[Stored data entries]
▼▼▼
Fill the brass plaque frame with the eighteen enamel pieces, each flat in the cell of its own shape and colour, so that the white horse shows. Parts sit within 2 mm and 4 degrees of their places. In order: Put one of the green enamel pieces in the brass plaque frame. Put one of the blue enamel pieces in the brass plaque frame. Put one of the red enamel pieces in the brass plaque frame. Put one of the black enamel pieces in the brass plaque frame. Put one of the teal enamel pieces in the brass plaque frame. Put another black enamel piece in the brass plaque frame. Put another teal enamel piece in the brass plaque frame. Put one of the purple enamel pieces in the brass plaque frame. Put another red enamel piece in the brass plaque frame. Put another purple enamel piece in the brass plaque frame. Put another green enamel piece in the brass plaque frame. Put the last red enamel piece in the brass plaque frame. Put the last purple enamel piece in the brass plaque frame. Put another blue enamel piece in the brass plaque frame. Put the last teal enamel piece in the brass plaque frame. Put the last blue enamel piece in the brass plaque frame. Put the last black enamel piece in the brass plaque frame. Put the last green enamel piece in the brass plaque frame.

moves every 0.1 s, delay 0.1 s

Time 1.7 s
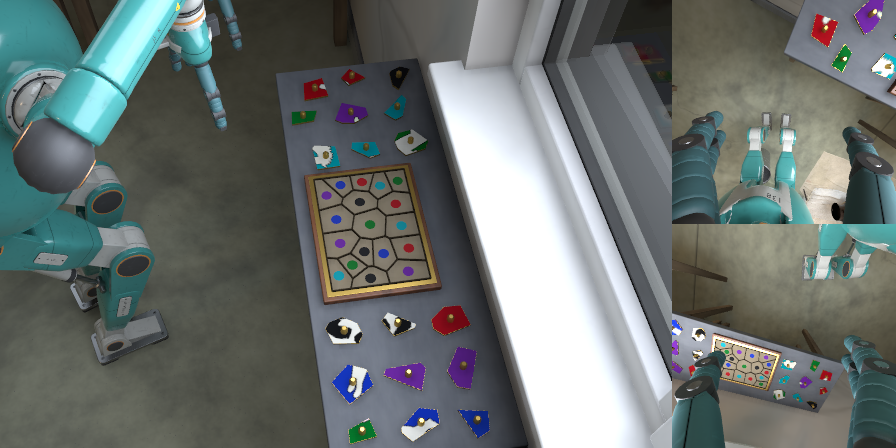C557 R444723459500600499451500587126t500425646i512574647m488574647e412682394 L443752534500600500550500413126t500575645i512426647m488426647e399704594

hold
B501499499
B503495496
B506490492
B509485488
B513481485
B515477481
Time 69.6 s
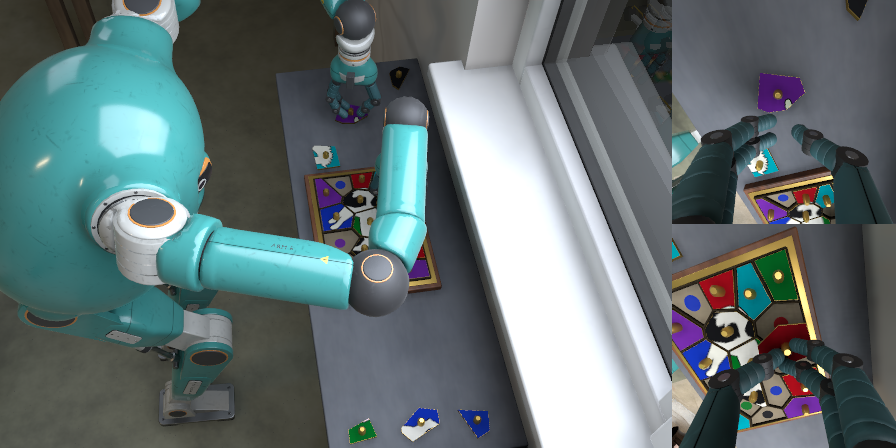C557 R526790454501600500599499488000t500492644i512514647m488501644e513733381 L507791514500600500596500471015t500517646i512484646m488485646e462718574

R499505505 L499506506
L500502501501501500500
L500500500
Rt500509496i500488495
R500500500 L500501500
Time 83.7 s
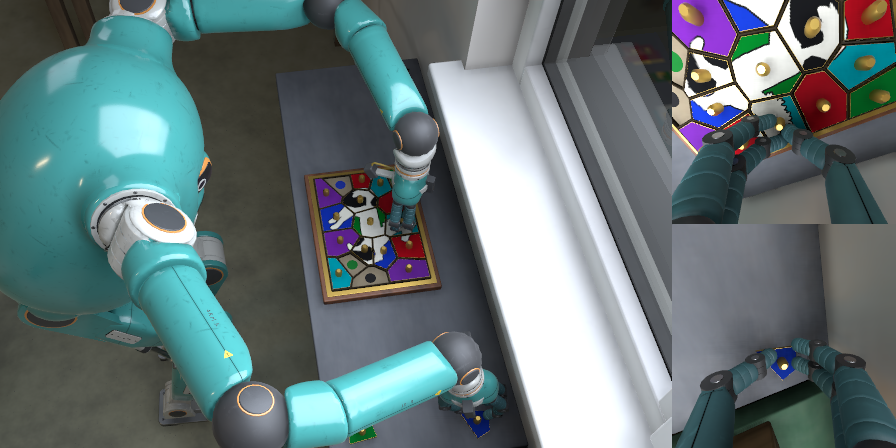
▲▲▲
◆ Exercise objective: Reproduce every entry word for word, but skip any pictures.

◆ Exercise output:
Fill the brass plaque frame with the eighteen enamel pieces, each flat in the cell of its own shape and colour, so that the white horse shows. Parts sit within 2 mm and 4 degrees of their places. In order: Put one of the green enamel pieces in the brass plaque frame. Put one of the blue enamel pieces in the brass plaque frame. Put one of the red enamel pieces in the brass plaque frame. Put one of the black enamel pieces in the brass plaque frame. Put one of the teal enamel pieces in the brass plaque frame. Put another black enamel piece in the brass plaque frame. Put another teal enamel piece in the brass plaque frame. Put one of the purple enamel pieces in the brass plaque frame. Put another red enamel piece in the brass plaque frame. Put another purple enamel piece in the brass plaque frame. Put another green enamel piece in the brass plaque frame. Put the last red enamel piece in the brass plaque frame. Put the last purple enamel piece in the brass plaque frame. Put another blue enamel piece in the brass plaque frame. Put the last teal enamel piece in the brass plaque frame. Put the last blue enamel piece in the brass plaque frame. Put the last black enamel piece in the brass plaque frame. Put the last green enamel piece in the brass plaque frame.

moves every 0.1 s, delay 0.1 s

Time 1.7 s
C557 R444723459500600499451500587126t500425646i512574647m488574647e412682394 L443752534500600500550500413126t500575645i512426647m488426647e399704594

hold
B501499499
B503495496
B506490492
B509485488
B513481485
B515477481
Time 69.6 s
C557 R526790454501600500599499488000t500492644i512514647m488501644e513733381 L507791514500600500596500471015t500517646i512484646m488485646e462718574

R499505505 L499506506
L500502501501501500500
L500500500
Rt500509496i500488495
R500500500 L500501500
Time 83.7 s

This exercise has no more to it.